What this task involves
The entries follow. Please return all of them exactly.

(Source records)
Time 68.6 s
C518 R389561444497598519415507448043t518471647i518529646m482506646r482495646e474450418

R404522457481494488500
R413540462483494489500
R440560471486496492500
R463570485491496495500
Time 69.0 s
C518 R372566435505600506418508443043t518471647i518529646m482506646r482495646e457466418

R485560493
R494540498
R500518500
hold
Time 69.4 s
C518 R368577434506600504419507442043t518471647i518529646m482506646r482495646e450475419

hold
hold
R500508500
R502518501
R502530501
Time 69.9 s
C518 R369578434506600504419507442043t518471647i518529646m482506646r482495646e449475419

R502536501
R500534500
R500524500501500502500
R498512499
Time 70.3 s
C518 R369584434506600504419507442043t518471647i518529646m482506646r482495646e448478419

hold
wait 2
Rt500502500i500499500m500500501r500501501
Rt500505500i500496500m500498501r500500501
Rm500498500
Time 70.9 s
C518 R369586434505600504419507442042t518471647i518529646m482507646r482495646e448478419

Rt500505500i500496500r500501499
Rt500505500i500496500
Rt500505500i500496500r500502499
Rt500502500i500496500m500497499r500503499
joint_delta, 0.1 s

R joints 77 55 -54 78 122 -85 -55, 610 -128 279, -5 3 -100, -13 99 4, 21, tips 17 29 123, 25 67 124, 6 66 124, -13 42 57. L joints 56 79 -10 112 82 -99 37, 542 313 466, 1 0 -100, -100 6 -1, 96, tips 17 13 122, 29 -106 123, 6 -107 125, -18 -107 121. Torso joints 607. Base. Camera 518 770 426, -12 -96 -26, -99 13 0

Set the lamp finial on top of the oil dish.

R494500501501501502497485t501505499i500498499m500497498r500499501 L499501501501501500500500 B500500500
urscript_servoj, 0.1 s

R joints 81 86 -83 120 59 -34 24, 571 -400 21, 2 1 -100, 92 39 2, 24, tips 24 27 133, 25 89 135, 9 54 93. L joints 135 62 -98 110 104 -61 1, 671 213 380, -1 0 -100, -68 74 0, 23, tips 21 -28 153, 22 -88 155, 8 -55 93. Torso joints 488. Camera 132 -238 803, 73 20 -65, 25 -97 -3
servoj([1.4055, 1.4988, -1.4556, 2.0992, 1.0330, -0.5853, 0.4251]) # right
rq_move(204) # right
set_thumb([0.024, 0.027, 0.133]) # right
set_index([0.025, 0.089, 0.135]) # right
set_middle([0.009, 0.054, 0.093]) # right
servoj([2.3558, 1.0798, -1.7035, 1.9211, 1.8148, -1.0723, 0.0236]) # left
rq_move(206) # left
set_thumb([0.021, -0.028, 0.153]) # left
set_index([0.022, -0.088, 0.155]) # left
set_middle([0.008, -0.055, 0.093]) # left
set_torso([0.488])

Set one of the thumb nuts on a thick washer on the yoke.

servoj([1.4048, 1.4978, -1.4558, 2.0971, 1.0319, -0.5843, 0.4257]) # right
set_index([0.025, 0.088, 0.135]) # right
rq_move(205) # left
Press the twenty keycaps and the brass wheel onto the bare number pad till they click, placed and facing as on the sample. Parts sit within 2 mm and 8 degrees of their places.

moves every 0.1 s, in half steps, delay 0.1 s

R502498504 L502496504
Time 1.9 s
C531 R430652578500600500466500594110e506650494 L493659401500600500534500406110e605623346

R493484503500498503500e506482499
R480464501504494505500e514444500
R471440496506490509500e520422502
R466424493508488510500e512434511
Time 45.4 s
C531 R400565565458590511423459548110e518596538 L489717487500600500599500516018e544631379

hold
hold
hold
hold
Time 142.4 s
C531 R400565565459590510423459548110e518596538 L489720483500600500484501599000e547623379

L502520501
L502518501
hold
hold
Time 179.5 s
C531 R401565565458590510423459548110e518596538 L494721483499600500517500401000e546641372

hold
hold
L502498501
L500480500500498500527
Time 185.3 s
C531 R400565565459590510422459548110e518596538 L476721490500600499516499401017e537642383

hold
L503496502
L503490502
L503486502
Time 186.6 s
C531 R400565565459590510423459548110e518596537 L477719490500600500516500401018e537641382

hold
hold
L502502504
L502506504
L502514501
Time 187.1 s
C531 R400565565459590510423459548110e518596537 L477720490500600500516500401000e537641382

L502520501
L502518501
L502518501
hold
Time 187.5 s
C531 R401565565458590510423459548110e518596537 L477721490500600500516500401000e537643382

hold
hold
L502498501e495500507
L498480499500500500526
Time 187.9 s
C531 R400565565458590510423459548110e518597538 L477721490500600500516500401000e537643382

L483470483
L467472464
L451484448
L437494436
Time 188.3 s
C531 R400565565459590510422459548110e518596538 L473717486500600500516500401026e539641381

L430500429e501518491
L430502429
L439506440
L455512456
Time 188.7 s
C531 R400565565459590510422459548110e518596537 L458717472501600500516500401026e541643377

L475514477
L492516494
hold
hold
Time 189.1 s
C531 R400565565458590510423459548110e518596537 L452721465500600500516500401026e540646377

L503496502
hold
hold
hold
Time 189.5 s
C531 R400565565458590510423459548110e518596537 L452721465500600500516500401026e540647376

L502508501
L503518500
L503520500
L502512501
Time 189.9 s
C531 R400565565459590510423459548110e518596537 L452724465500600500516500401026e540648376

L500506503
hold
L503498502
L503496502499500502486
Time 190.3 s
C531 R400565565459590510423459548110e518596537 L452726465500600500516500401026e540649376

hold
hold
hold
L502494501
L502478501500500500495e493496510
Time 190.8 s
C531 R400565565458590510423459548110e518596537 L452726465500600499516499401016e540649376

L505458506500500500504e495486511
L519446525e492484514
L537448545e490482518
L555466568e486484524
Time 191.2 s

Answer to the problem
Time 68.6 s
C518 R389561444497598519415507448043t518471647i518529646m482506646r482495646e474450418

R404522457481494488500
R413540462483494489500
R440560471486496492500
R463570485491496495500
Time 69.0 s
C518 R372566435505600506418508443043t518471647i518529646m482506646r482495646e457466418

R485560493
R494540498
R500518500
hold
Time 69.4 s
C518 R368577434506600504419507442043t518471647i518529646m482506646r482495646e450475419

hold
hold
R500508500
R502518501
R502530501
Time 69.9 s
C518 R369578434506600504419507442043t518471647i518529646m482506646r482495646e449475419

R502536501
R500534500
R500524500501500502500
R498512499
Time 70.3 s
C518 R369584434506600504419507442043t518471647i518529646m482506646r482495646e448478419

hold
wait 2
Rt500502500i500499500m500500501r500501501
Rt500505500i500496500m500498501r500500501
Rm500498500
Time 70.9 s
C518 R369586434505600504419507442042t518471647i518529646m482507646r482495646e448478419

Rt500505500i500496500r500501499
Rt500505500i500496500
Rt500505500i500496500r500502499
Rt500502500i500496500m500497499r500503499
joint_delta, 0.1 s

R joints 77 55 -54 78 122 -85 -55, 610 -128 279, -5 3 -100, -13 99 4, 21, tips 17 29 123, 25 67 124, 6 66 124, -13 42 57. L joints 56 79 -10 112 82 -99 37, 542 313 466, 1 0 -100, -100 6 -1, 96, tips 17 13 122, 29 -106 123, 6 -107 125, -18 -107 121. Torso joints 607. Base. Camera 518 770 426, -12 -96 -26, -99 13 0

Set the lamp finial on top of the oil dish.

R494500501501501502497485t501505499i500498499m500497498r500499501 L499501501501501500500500 B500500500
urscript_servoj, 0.1 s

R joints 81 86 -83 120 59 -34 24, 571 -400 21, 2 1 -100, 92 39 2, 24, tips 24 27 133, 25 89 135, 9 54 93. L joints 135 62 -98 110 104 -61 1, 671 213 380, -1 0 -100, -68 74 0, 23, tips 21 -28 153, 22 -88 155, 8 -55 93. Torso joints 488. Camera 132 -238 803, 73 20 -65, 25 -97 -3
servoj([1.4055, 1.4988, -1.4556, 2.0992, 1.0330, -0.5853, 0.4251]) # right
rq_move(204) # right
set_thumb([0.024, 0.027, 0.133]) # right
set_index([0.025, 0.089, 0.135]) # right
set_middle([0.009, 0.054, 0.093]) # right
servoj([2.3558, 1.0798, -1.7035, 1.9211, 1.8148, -1.0723, 0.0236]) # left
rq_move(206) # left
set_thumb([0.021, -0.028, 0.153]) # left
set_index([0.022, -0.088, 0.155]) # left
set_middle([0.008, -0.055, 0.093]) # left
set_torso([0.488])

Set one of the thumb nuts on a thick washer on the yoke.

servoj([1.4048, 1.4978, -1.4558, 2.0971, 1.0319, -0.5843, 0.4257]) # right
set_index([0.025, 0.088, 0.135]) # right
rq_move(205) # left
Press the twenty keycaps and the brass wheel onto the bare number pad till they click, placed and facing as on the sample. Parts sit within 2 mm and 8 degrees of their places.

moves every 0.1 s, in half steps, delay 0.1 s

R502498504 L502496504
Time 1.9 s
C531 R430652578500600500466500594110e506650494 L493659401500600500534500406110e605623346

R493484503500498503500e506482499
R480464501504494505500e514444500
R471440496506490509500e520422502
R466424493508488510500e512434511
Time 45.4 s
C531 R400565565458590511423459548110e518596538 L489717487500600500599500516018e544631379

hold
hold
hold
hold
Time 142.4 s
C531 R400565565459590510423459548110e518596538 L489720483500600500484501599000e547623379

L502520501
L502518501
hold
hold
Time 179.5 s
C531 R401565565458590510423459548110e518596538 L494721483499600500517500401000e546641372

hold
hold
L502498501
L500480500500498500527
Time 185.3 s
C531 R400565565459590510422459548110e518596538 L476721490500600499516499401017e537642383

hold
L503496502
L503490502
L503486502
Time 186.6 s
C531 R400565565459590510423459548110e518596537 L477719490500600500516500401018e537641382

hold
hold
L502502504
L502506504
L502514501
Time 187.1 s
C531 R400565565459590510423459548110e518596537 L477720490500600500516500401000e537641382

L502520501
L502518501
L502518501
hold
Time 187.5 s
C531 R401565565458590510423459548110e518596537 L477721490500600500516500401000e537643382

hold
hold
L502498501e495500507
L498480499500500500526
Time 187.9 s
C531 R400565565458590510423459548110e518597538 L477721490500600500516500401000e537643382

L483470483
L467472464
L451484448
L437494436
Time 188.3 s
C531 R400565565459590510422459548110e518596538 L473717486500600500516500401026e539641381

L430500429e501518491
L430502429
L439506440
L455512456
Time 188.7 s
C531 R400565565459590510422459548110e518596537 L458717472501600500516500401026e541643377

L475514477
L492516494
hold
hold
Time 189.1 s
C531 R400565565458590510423459548110e518596537 L452721465500600500516500401026e540646377

L503496502
hold
hold
hold
Time 189.5 s
C531 R400565565458590510423459548110e518596537 L452721465500600500516500401026e540647376

L502508501
L503518500
L503520500
L502512501
Time 189.9 s
C531 R400565565459590510423459548110e518596537 L452724465500600500516500401026e540648376

L500506503
hold
L503498502
L503496502499500502486
Time 190.3 s
C531 R400565565459590510423459548110e518596537 L452726465500600500516500401026e540649376

hold
hold
hold
L502494501
L502478501500500500495e493496510
Time 190.8 s
C531 R400565565458590510423459548110e518596537 L452726465500600499516499401016e540649376

L505458506500500500504e495486511
L519446525e492484514
L537448545e490482518
L555466568e486484524
Time 191.2 s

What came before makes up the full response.